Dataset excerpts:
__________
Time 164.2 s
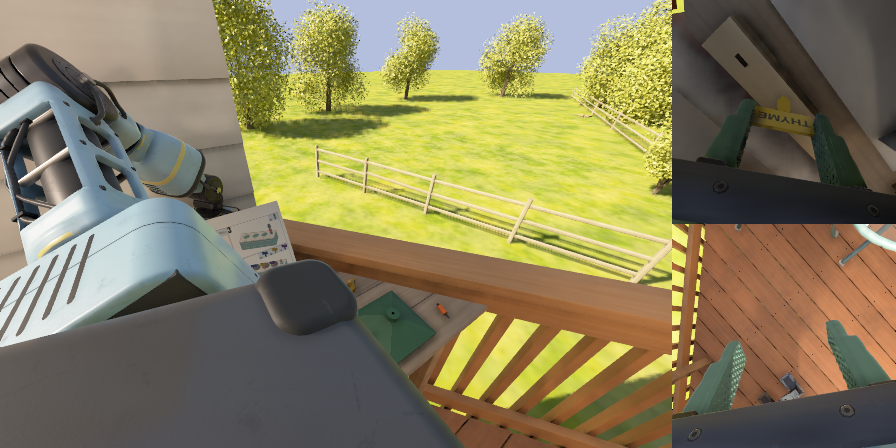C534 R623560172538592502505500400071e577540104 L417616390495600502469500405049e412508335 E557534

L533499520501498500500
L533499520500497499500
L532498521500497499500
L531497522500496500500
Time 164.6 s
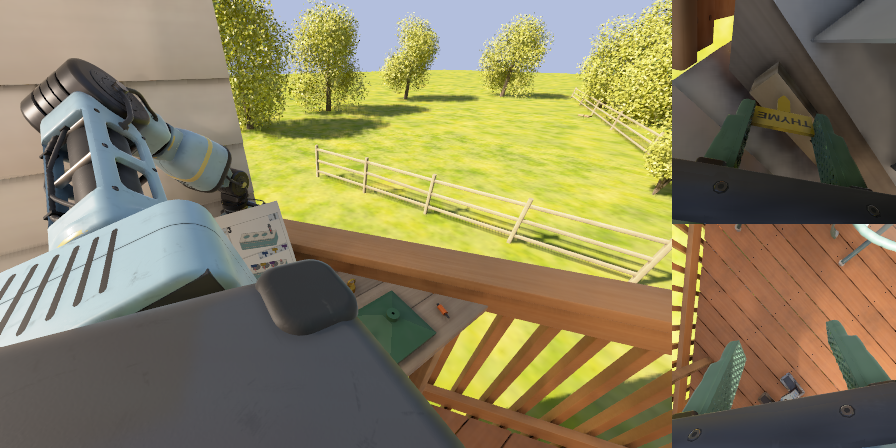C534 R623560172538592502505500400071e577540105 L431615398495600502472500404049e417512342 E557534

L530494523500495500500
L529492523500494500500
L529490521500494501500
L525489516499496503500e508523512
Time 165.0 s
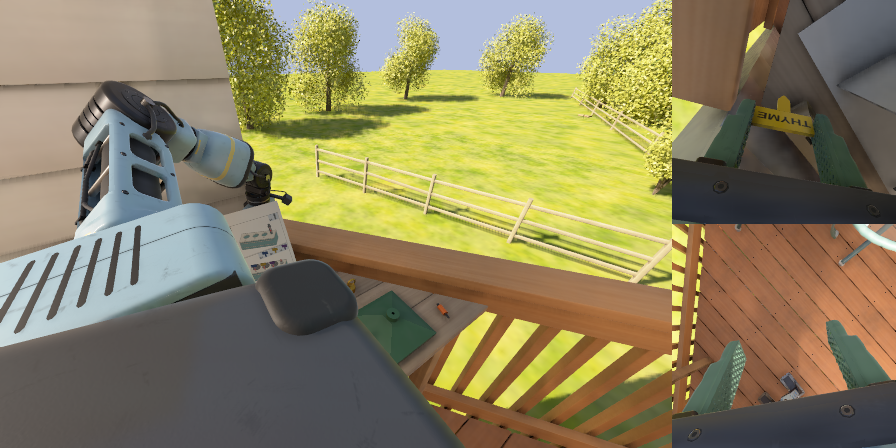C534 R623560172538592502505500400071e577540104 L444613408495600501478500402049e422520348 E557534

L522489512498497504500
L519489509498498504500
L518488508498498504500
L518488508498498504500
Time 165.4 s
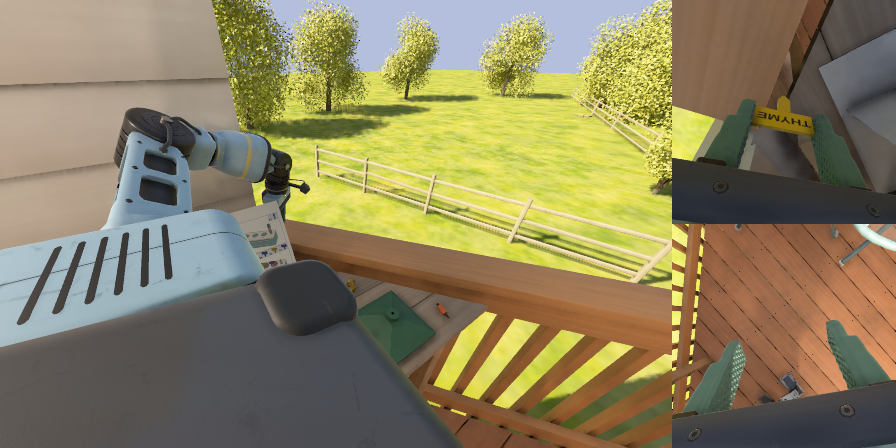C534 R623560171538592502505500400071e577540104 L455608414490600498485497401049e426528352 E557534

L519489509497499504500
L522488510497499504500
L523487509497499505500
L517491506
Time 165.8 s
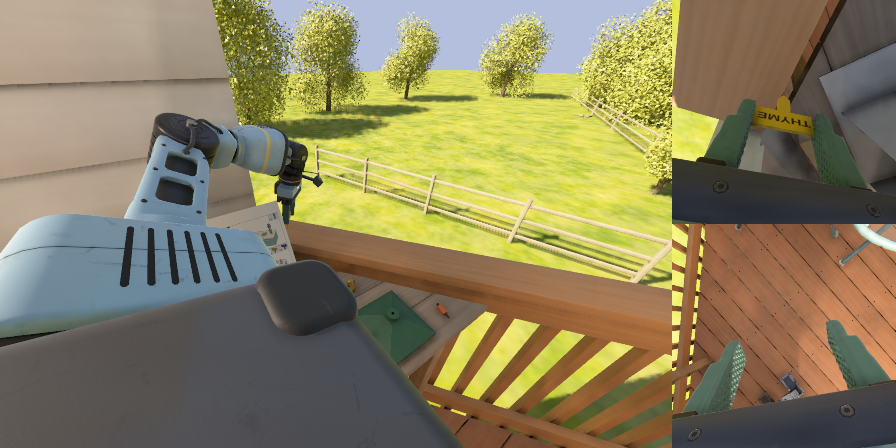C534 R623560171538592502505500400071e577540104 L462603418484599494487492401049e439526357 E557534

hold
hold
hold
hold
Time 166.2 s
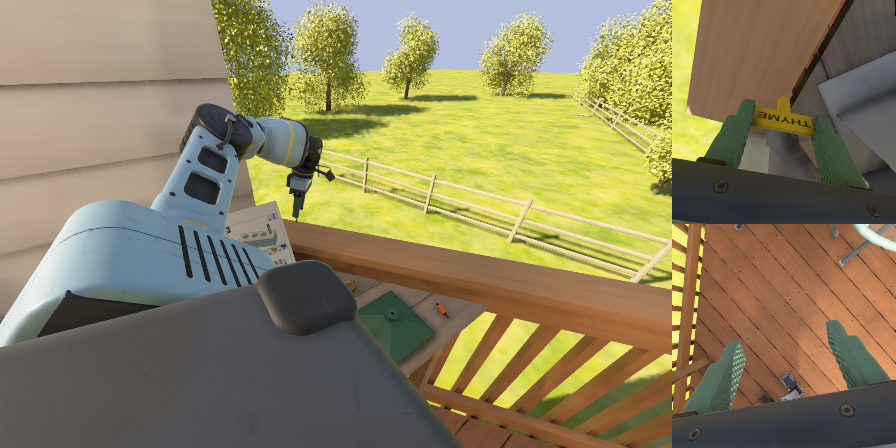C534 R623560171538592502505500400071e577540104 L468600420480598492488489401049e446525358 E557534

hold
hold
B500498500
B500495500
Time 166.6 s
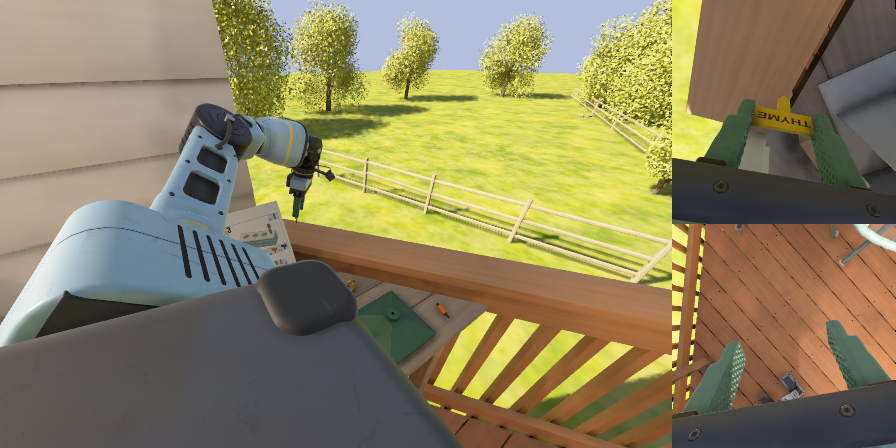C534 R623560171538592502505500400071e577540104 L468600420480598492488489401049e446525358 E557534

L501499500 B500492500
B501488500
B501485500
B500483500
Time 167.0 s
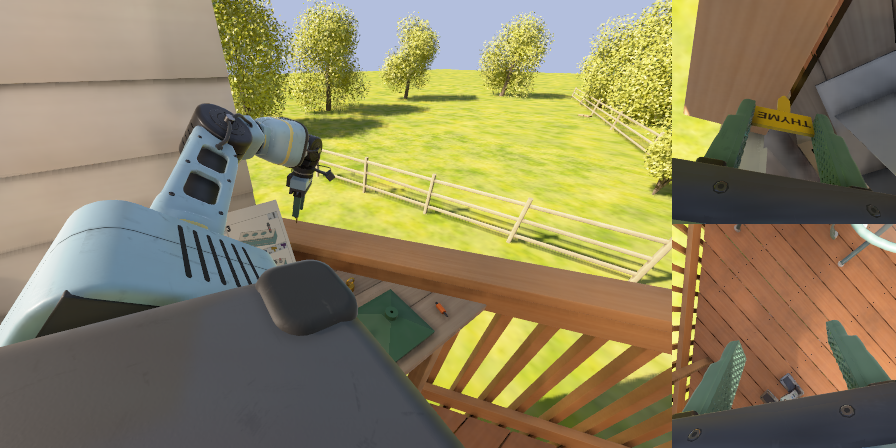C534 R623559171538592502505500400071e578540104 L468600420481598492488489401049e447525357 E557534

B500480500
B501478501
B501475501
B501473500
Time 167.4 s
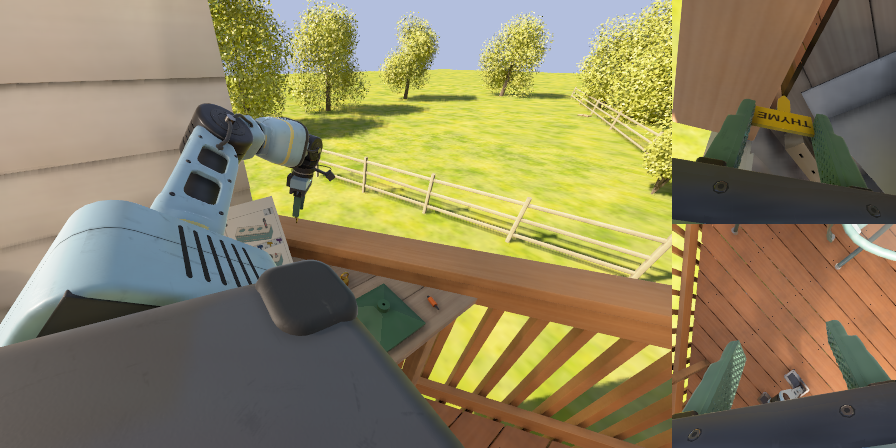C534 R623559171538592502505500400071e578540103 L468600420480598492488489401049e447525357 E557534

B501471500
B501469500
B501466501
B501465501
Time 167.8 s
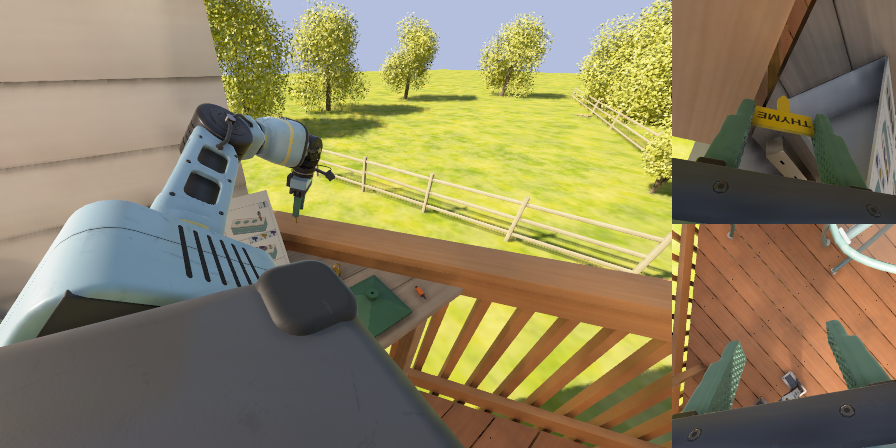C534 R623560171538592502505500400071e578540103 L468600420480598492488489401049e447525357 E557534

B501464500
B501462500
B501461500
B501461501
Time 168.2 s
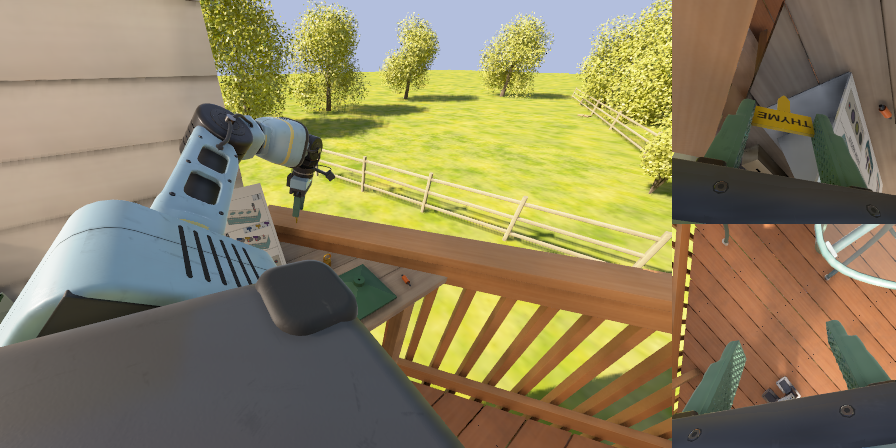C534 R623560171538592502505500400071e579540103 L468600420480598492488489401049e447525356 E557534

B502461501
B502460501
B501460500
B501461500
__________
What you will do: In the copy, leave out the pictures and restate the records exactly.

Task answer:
Time 164.2 s
C534 R623560172538592502505500400071e577540104 L417616390495600502469500405049e412508335 E557534

L533499520501498500500
L533499520500497499500
L532498521500497499500
L531497522500496500500
Time 164.6 s
C534 R623560172538592502505500400071e577540105 L431615398495600502472500404049e417512342 E557534

L530494523500495500500
L529492523500494500500
L529490521500494501500
L525489516499496503500e508523512
Time 165.0 s
C534 R623560172538592502505500400071e577540104 L444613408495600501478500402049e422520348 E557534

L522489512498497504500
L519489509498498504500
L518488508498498504500
L518488508498498504500
Time 165.4 s
C534 R623560171538592502505500400071e577540104 L455608414490600498485497401049e426528352 E557534

L519489509497499504500
L522488510497499504500
L523487509497499505500
L517491506
Time 165.8 s
C534 R623560171538592502505500400071e577540104 L462603418484599494487492401049e439526357 E557534

hold
hold
hold
hold
Time 166.2 s
C534 R623560171538592502505500400071e577540104 L468600420480598492488489401049e446525358 E557534

hold
hold
B500498500
B500495500
Time 166.6 s
C534 R623560171538592502505500400071e577540104 L468600420480598492488489401049e446525358 E557534

L501499500 B500492500
B501488500
B501485500
B500483500
Time 167.0 s
C534 R623559171538592502505500400071e578540104 L468600420481598492488489401049e447525357 E557534

B500480500
B501478501
B501475501
B501473500
Time 167.4 s
C534 R623559171538592502505500400071e578540103 L468600420480598492488489401049e447525357 E557534

B501471500
B501469500
B501466501
B501465501
Time 167.8 s
C534 R623560171538592502505500400071e578540103 L468600420480598492488489401049e447525357 E557534

B501464500
B501462500
B501461500
B501461501
Time 168.2 s
C534 R623560171538592502505500400071e579540103 L468600420480598492488489401049e447525356 E557534

B502461501
B502460501
B501460500
B501461500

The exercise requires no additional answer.